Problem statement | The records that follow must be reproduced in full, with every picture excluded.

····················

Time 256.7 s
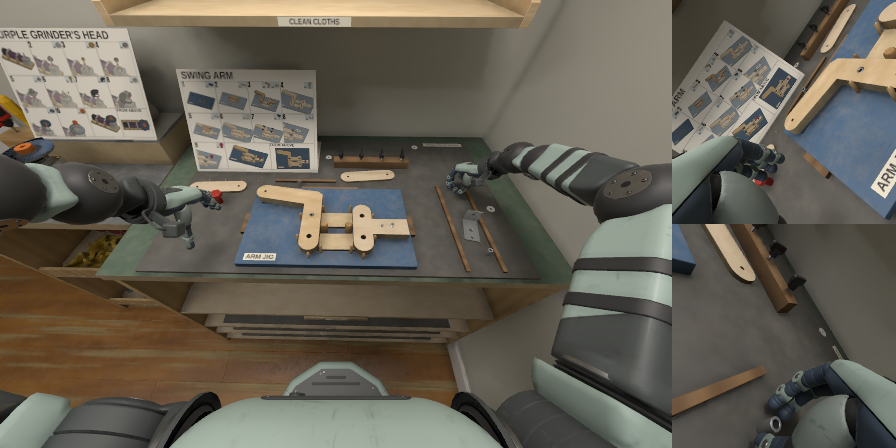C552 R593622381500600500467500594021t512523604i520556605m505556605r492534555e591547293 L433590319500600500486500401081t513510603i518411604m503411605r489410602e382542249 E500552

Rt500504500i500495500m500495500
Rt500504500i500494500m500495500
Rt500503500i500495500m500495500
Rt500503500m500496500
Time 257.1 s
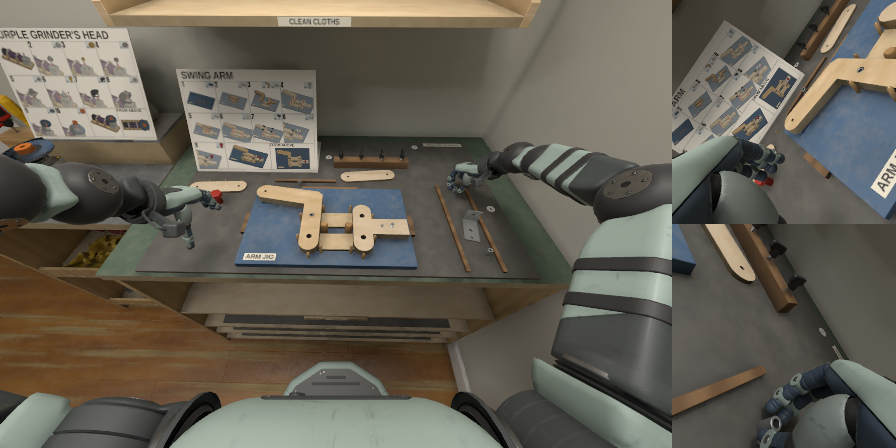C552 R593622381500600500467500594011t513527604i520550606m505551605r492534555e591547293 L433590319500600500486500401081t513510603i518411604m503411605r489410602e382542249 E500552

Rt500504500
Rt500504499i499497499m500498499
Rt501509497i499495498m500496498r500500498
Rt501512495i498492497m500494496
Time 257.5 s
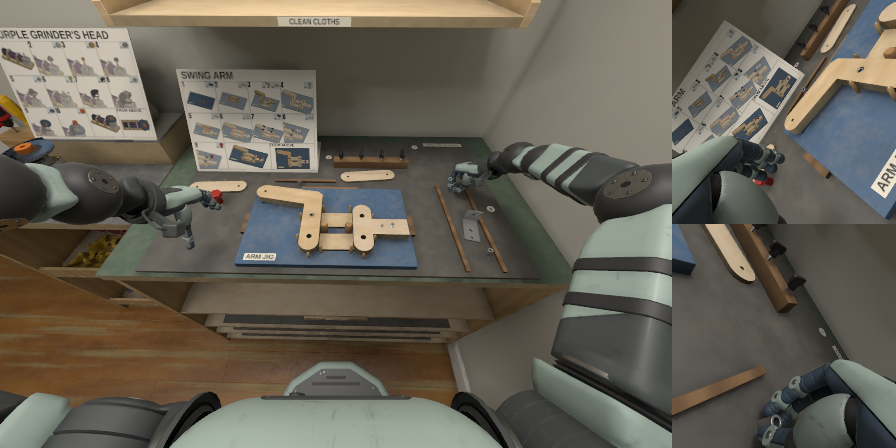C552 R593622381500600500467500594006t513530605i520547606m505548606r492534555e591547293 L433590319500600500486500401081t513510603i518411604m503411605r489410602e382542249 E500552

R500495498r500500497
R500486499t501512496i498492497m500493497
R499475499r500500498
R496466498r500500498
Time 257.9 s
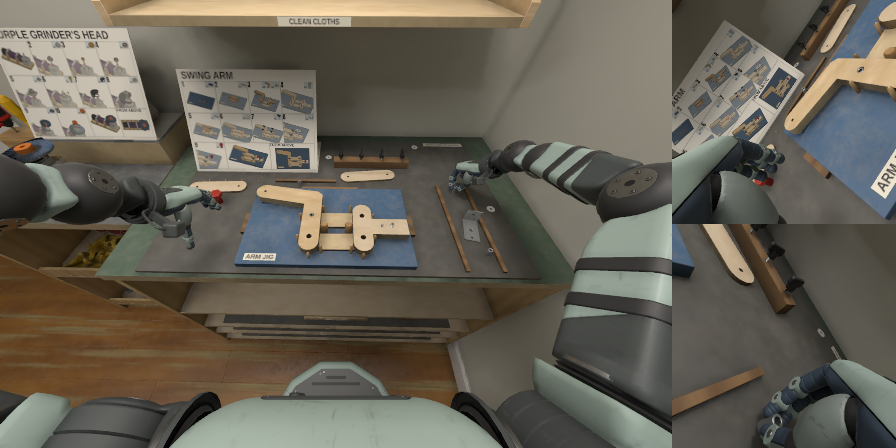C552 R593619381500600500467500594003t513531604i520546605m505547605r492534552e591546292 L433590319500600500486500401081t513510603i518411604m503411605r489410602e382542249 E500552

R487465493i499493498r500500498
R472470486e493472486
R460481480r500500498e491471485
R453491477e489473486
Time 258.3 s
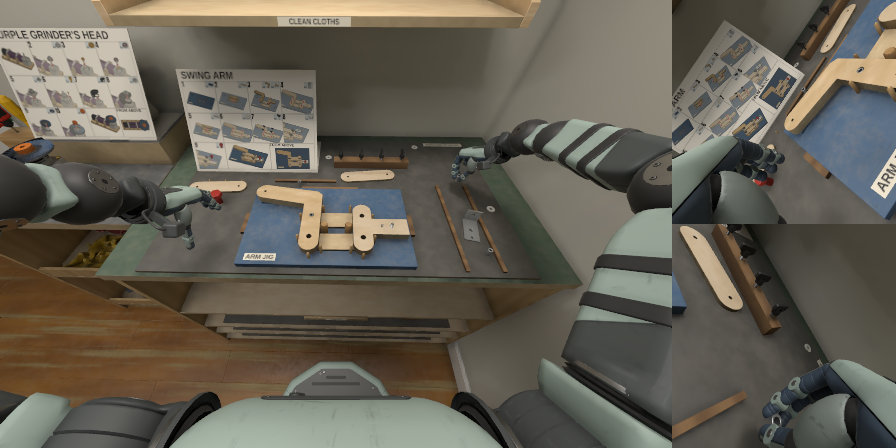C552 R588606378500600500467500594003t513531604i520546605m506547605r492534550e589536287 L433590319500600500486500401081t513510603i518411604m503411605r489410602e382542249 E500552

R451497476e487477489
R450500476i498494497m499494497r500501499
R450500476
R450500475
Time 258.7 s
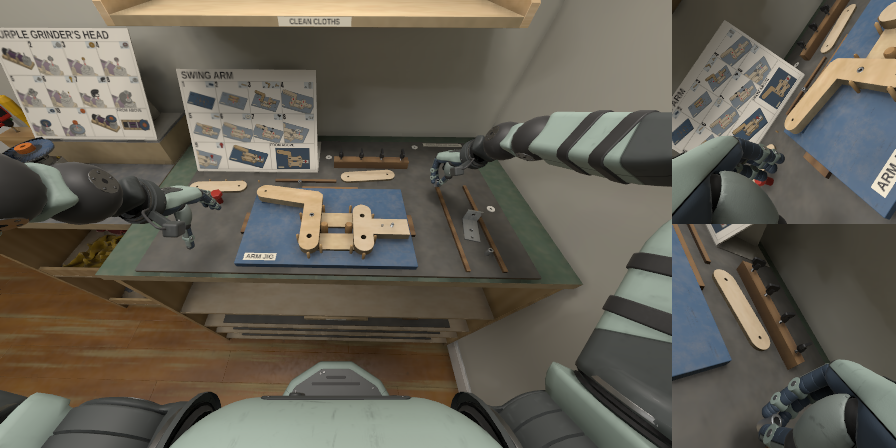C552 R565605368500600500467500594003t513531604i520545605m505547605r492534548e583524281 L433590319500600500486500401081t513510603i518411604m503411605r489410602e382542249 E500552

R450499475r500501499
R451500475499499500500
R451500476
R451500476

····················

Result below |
Time 256.7 s
C552 R593622381500600500467500594021t512523604i520556605m505556605r492534555e591547293 L433590319500600500486500401081t513510603i518411604m503411605r489410602e382542249 E500552

Rt500504500i500495500m500495500
Rt500504500i500494500m500495500
Rt500503500i500495500m500495500
Rt500503500m500496500
Time 257.1 s
C552 R593622381500600500467500594011t513527604i520550606m505551605r492534555e591547293 L433590319500600500486500401081t513510603i518411604m503411605r489410602e382542249 E500552

Rt500504500
Rt500504499i499497499m500498499
Rt501509497i499495498m500496498r500500498
Rt501512495i498492497m500494496
Time 257.5 s
C552 R593622381500600500467500594006t513530605i520547606m505548606r492534555e591547293 L433590319500600500486500401081t513510603i518411604m503411605r489410602e382542249 E500552

R500495498r500500497
R500486499t501512496i498492497m500493497
R499475499r500500498
R496466498r500500498
Time 257.9 s
C552 R593619381500600500467500594003t513531604i520546605m505547605r492534552e591546292 L433590319500600500486500401081t513510603i518411604m503411605r489410602e382542249 E500552

R487465493i499493498r500500498
R472470486e493472486
R460481480r500500498e491471485
R453491477e489473486
Time 258.3 s
C552 R588606378500600500467500594003t513531604i520546605m506547605r492534550e589536287 L433590319500600500486500401081t513510603i518411604m503411605r489410602e382542249 E500552

R451497476e487477489
R450500476i498494497m499494497r500501499
R450500476
R450500475
Time 258.7 s
C552 R565605368500600500467500594003t513531604i520545605m505547605r492534548e583524281 L433590319500600500486500401081t513510603i518411604m503411605r489410602e382542249 E500552

R450499475r500501499
R451500475499499500500
R451500476
R451500476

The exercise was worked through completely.